Have I talked about Criterion on the blog before? I honestly don’t remember(I’ve recently passed the three hundred mark on published reviews and features), but here’s a brief explanation. For almost 30 years, The Criterion Collection has become a favorite amongst film aficionados worldwide. Criterion has been credited with standardizing the letterbox format for home video releases, and their painstaking and elaborate presentations include an impressive array of bonus features. Plus, they have become a leader and champion of film-cleaning and restoration. So, if you have Criterion discs in your collection—you’ve landed the best.

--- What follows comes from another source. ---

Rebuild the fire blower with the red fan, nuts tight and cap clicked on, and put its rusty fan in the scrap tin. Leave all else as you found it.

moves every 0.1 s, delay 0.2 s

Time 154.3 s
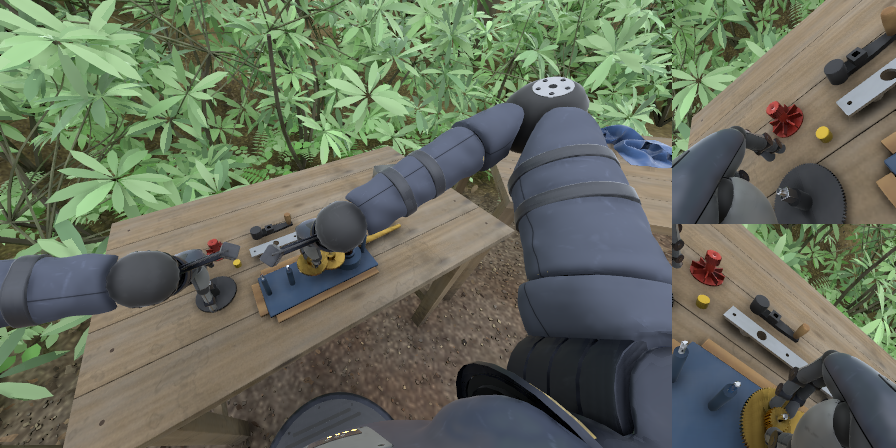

“First Man Into Space” is the story of a hotshot test pilot(Bill Edwards), who may or may not have “the right stuff” to rocket his Y-13 aircraft into the ionosphere. When he climbs well beyond his expected trajectory—against orders—he is thought killed after a forced ejection, and the plummeting of his plane onto a New Mexico farm. But when a bizarre, wheezing creature is shown robbing a blood bank and then apparently slaughtering a number of cows in the area, certain evidence points to the crashed plane. Then when human beings are attacked by the monster, Commander Chuck Prescott(Marshall Thompson)begins to suspect that the pilot—who is also his brother—may not be dead after all!
“The Atomic Submarine” concerns the mission of the Tigershark, which is being sent to the North Pole to determine why a number of other underwater vessels have been destroyed there. We see in the opening scene that the boats are being obliterated by what appears to be some sort of electronic eye emitting a strange underwater light. Upon arriving near “the top of the world”, the Tigershark manages to avoid destruction, as the crew discovers that the luminescence is emanating from an “underwater flying saucer”. So, now it’s up to Commander “Reef” Holloway(Arthur Franz)and young Dr. Carl Neilson (Brett Halsey)to try to stop the spacecraft(dubbed the “Cyclops”)from completing its intended mission. It is soon revealed that that mission involves an eventual takeover of the planet Earth!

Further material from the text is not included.